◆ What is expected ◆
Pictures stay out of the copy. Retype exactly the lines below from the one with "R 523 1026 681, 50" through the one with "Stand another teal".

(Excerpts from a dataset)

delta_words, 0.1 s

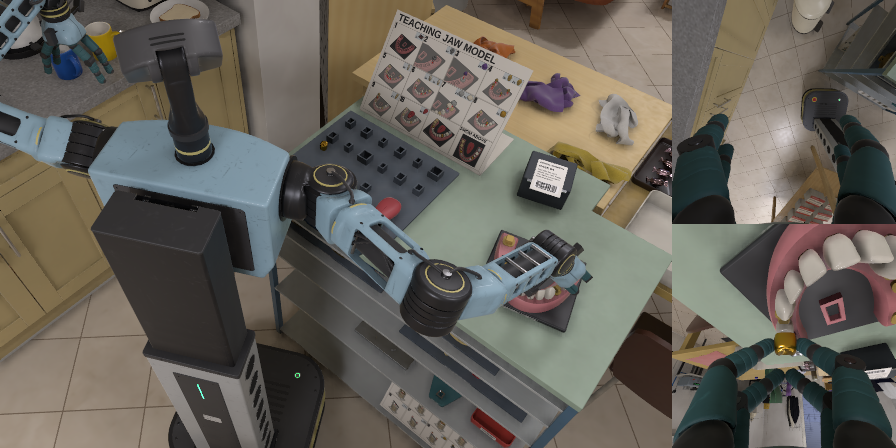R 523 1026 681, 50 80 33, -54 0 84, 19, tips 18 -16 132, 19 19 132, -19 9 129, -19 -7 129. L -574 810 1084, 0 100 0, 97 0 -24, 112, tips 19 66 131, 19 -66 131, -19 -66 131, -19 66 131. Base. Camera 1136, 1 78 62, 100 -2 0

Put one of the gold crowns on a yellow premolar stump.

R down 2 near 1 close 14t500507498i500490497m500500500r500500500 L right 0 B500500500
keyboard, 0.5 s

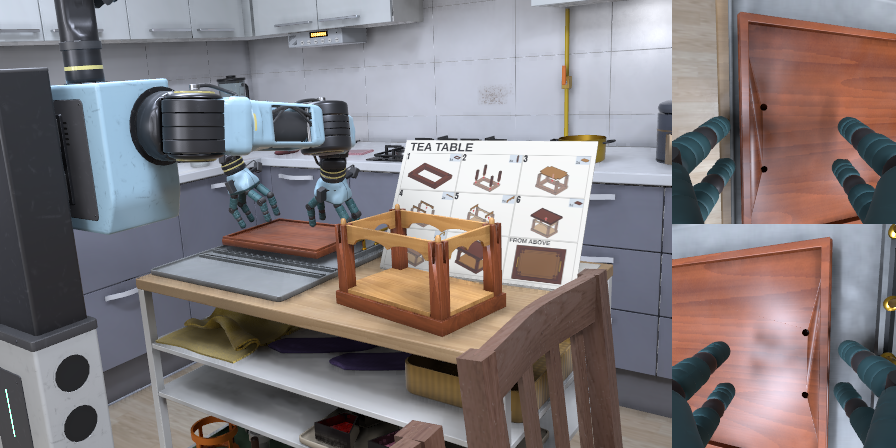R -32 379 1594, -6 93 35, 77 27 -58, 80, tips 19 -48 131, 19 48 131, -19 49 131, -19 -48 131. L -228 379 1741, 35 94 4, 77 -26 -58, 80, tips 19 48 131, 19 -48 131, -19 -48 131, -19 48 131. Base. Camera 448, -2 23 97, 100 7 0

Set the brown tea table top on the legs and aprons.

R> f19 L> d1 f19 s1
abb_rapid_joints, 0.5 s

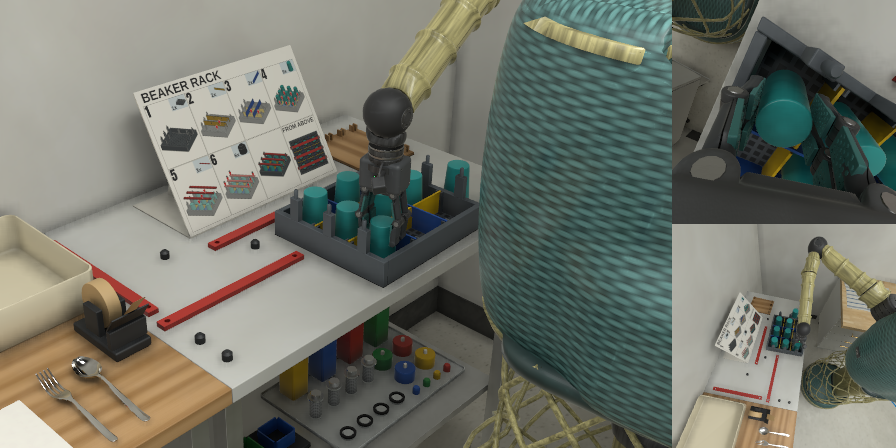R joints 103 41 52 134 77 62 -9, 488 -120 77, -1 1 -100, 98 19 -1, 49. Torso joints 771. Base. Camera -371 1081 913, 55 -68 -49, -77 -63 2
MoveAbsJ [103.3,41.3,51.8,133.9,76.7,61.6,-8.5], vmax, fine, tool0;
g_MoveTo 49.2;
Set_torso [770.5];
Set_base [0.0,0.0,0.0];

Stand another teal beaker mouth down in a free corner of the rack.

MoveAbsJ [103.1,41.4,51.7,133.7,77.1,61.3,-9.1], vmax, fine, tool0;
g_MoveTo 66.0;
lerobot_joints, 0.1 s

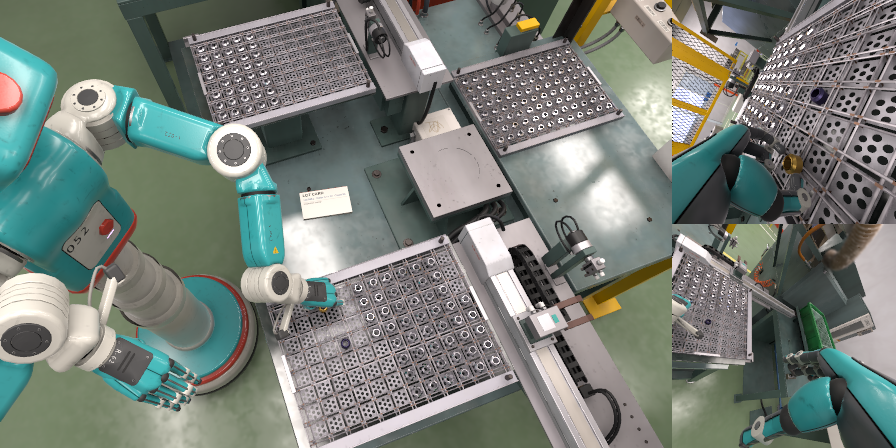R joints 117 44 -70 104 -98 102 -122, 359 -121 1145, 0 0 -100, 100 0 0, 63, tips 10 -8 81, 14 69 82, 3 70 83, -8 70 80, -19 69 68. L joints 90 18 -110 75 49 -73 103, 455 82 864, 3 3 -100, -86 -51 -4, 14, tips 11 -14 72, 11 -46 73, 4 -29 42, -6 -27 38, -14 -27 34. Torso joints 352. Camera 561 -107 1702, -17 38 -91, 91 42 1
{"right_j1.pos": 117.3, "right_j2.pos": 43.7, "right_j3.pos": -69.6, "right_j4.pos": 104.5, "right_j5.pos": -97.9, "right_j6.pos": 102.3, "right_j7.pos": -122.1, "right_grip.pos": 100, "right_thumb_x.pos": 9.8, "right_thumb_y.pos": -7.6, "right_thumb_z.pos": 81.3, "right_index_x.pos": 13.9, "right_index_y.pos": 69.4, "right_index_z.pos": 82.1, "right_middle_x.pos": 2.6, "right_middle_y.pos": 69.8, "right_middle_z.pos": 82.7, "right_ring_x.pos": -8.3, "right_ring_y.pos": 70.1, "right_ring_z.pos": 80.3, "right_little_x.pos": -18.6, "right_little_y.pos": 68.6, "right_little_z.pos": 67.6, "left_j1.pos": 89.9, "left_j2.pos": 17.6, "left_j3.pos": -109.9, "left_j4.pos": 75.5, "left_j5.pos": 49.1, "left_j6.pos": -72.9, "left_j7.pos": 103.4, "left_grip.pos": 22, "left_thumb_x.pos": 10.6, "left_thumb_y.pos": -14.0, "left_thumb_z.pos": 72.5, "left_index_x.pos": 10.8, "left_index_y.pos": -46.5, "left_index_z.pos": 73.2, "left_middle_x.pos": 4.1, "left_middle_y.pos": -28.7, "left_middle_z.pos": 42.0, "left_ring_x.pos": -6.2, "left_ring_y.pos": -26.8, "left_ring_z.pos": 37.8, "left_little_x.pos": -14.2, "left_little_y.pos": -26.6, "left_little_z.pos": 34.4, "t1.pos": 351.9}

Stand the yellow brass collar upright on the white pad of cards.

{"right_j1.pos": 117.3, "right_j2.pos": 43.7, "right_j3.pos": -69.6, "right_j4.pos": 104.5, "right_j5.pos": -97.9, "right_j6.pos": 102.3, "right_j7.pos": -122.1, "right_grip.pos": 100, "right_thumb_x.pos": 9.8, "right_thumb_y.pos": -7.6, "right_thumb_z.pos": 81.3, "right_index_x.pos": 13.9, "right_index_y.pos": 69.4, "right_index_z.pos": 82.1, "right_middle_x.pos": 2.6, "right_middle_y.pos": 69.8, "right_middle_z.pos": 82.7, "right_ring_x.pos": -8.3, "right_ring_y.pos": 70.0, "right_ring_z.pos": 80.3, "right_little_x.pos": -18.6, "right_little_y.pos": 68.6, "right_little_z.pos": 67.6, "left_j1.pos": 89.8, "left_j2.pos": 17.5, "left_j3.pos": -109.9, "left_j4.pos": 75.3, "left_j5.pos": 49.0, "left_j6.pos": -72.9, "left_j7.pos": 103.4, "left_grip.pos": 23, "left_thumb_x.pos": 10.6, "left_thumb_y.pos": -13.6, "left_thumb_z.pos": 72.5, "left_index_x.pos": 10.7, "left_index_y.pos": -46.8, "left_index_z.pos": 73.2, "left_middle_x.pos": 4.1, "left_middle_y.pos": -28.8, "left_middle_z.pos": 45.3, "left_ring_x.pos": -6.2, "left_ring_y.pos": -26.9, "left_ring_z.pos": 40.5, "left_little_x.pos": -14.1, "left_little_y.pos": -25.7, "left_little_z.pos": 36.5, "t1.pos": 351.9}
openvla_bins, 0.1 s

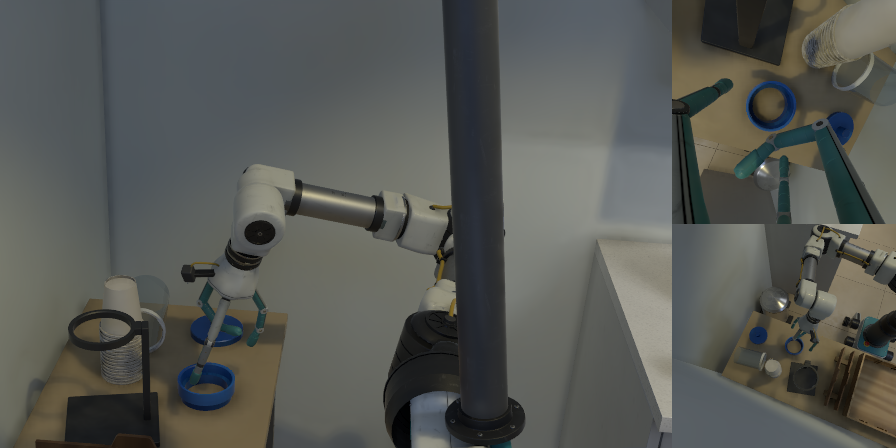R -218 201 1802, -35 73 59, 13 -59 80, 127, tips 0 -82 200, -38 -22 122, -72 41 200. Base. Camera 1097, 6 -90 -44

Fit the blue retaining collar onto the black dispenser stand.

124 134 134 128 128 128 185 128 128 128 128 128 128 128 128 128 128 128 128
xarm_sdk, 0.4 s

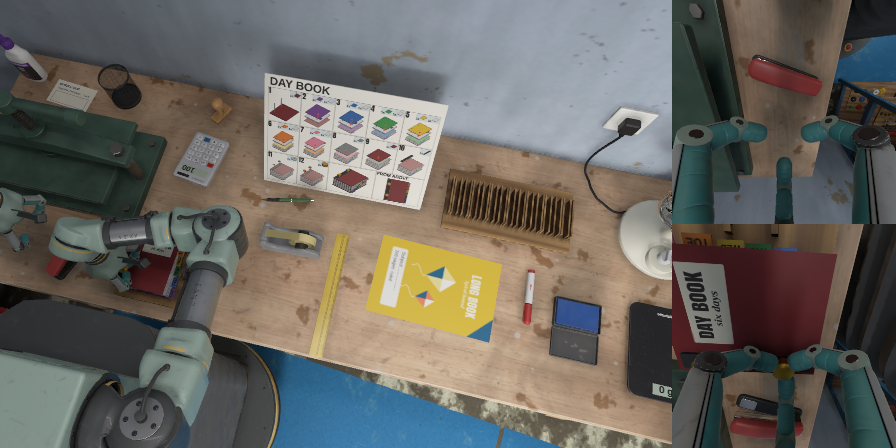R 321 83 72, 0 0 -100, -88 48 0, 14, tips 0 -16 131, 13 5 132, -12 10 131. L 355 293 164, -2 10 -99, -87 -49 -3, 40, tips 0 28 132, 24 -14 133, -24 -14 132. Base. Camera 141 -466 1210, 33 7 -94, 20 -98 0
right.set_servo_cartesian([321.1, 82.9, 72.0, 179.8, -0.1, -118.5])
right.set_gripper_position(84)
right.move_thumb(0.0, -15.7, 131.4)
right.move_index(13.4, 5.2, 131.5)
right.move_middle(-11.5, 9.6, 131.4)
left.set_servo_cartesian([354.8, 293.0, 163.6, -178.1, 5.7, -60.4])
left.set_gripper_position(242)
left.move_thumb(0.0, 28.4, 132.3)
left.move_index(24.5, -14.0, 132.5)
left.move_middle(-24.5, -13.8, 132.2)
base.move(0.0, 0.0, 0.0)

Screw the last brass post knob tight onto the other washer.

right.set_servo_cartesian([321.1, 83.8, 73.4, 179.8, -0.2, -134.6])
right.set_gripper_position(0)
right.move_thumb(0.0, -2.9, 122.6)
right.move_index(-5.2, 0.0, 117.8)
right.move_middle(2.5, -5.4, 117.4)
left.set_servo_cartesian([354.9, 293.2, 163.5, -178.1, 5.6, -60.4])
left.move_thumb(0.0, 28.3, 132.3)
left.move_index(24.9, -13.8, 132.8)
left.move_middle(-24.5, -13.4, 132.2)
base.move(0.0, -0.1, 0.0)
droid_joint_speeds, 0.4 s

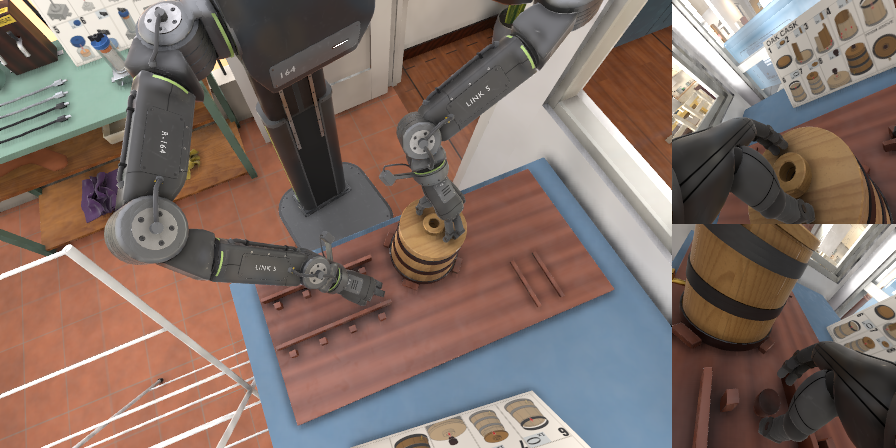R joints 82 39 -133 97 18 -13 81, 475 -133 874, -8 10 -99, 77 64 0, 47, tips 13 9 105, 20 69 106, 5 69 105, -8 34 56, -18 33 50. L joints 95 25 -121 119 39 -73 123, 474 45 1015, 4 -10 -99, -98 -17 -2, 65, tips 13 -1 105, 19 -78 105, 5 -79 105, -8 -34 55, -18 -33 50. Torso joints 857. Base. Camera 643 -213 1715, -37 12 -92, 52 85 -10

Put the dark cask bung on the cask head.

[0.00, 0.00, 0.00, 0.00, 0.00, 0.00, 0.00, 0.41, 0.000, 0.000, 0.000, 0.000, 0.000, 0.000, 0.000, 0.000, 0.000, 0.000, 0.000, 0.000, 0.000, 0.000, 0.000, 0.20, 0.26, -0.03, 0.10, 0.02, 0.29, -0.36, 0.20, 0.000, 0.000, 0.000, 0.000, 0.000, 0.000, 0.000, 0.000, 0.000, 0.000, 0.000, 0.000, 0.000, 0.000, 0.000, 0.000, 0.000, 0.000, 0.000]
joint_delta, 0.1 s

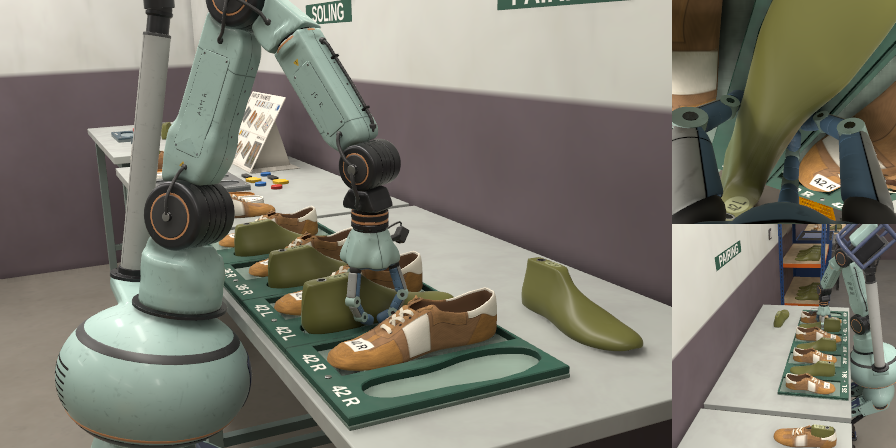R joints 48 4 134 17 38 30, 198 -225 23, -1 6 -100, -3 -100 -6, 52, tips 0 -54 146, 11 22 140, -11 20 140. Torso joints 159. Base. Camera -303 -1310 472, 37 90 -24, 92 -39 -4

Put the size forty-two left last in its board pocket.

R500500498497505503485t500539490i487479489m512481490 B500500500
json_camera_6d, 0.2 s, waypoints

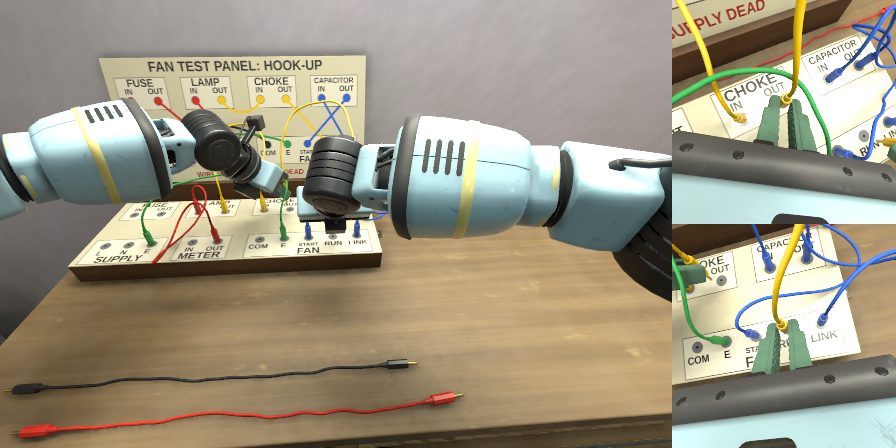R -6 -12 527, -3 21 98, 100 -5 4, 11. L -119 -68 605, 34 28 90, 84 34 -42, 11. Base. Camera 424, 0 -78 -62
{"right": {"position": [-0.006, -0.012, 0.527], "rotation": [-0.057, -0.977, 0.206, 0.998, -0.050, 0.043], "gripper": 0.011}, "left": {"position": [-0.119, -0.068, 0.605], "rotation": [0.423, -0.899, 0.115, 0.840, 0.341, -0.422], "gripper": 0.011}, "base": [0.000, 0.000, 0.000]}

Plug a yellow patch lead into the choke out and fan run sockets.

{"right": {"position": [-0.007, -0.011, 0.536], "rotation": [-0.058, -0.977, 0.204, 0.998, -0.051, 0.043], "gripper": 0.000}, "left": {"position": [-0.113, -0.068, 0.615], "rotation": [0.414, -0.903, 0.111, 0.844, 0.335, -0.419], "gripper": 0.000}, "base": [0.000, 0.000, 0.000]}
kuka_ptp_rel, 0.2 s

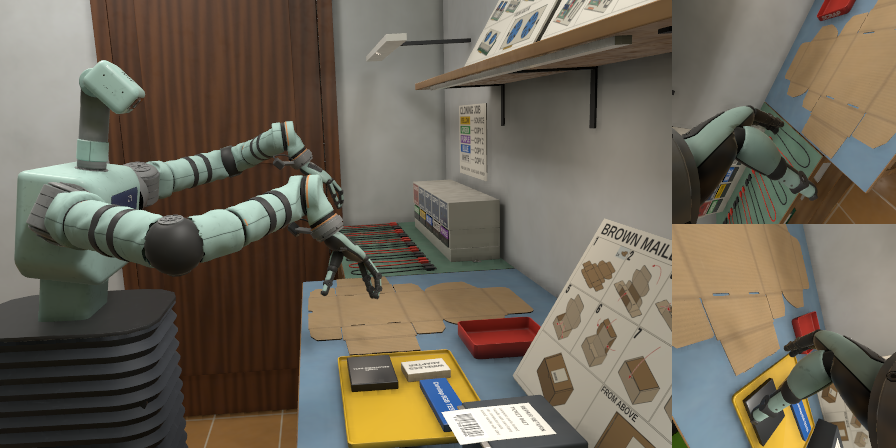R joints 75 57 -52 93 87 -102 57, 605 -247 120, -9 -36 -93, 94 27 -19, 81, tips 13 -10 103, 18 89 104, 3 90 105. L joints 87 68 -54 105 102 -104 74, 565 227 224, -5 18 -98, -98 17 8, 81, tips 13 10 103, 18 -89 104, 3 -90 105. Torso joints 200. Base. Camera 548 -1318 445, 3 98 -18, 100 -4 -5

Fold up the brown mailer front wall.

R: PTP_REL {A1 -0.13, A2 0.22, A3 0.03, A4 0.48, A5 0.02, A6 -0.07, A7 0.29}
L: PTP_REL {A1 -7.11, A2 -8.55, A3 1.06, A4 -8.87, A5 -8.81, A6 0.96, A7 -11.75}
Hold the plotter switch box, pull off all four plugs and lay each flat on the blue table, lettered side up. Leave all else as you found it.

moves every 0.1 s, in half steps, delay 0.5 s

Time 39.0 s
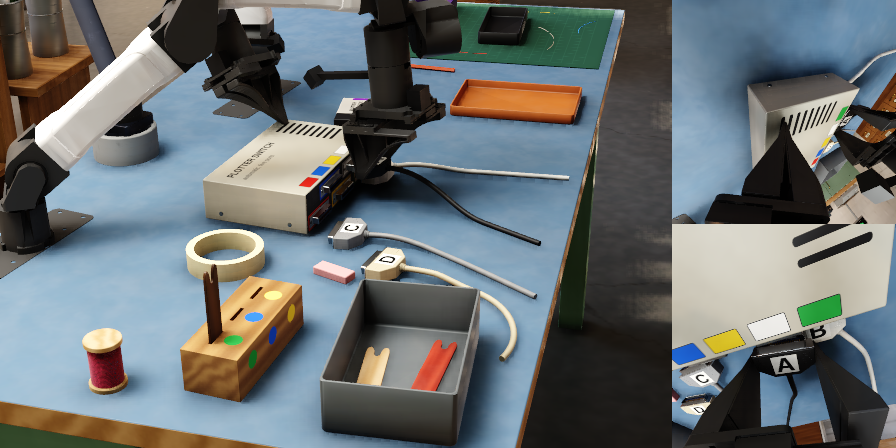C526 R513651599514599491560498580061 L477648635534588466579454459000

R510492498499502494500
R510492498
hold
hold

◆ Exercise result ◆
R 523 1026 681, 50 80 33, -54 0 84, 19, tips 18 -16 132, 19 19 132, -19 9 129, -19 -7 129. L -574 810 1084, 0 100 0, 97 0 -24, 112, tips 19 66 131, 19 -66 131, -19 -66 131, -19 66 131. Base. Camera 1136, 1 78 62, 100 -2 0

Put one of the gold crowns on a yellow premolar stump.

R down 2 near 1 close 14t500507498i500490497m500500500r500500500 L right 0 B500500500
keyboard, 0.5 s

R -32 379 1594, -6 93 35, 77 27 -58, 80, tips 19 -48 131, 19 48 131, -19 49 131, -19 -48 131. L -228 379 1741, 35 94 4, 77 -26 -58, 80, tips 19 48 131, 19 -48 131, -19 -48 131, -19 48 131. Base. Camera 448, -2 23 97, 100 7 0

Set the brown tea table top on the legs and aprons.

R> f19 L> d1 f19 s1
abb_rapid_joints, 0.5 s

R joints 103 41 52 134 77 62 -9, 488 -120 77, -1 1 -100, 98 19 -1, 49. Torso joints 771. Base. Camera -371 1081 913, 55 -68 -49, -77 -63 2
MoveAbsJ [103.3,41.3,51.8,133.9,76.7,61.6,-8.5], vmax, fine, tool0;
g_MoveTo 49.2;
Set_torso [770.5];
Set_base [0.0,0.0,0.0];

Stand another teal beaker mouth down in a free corner of the rack.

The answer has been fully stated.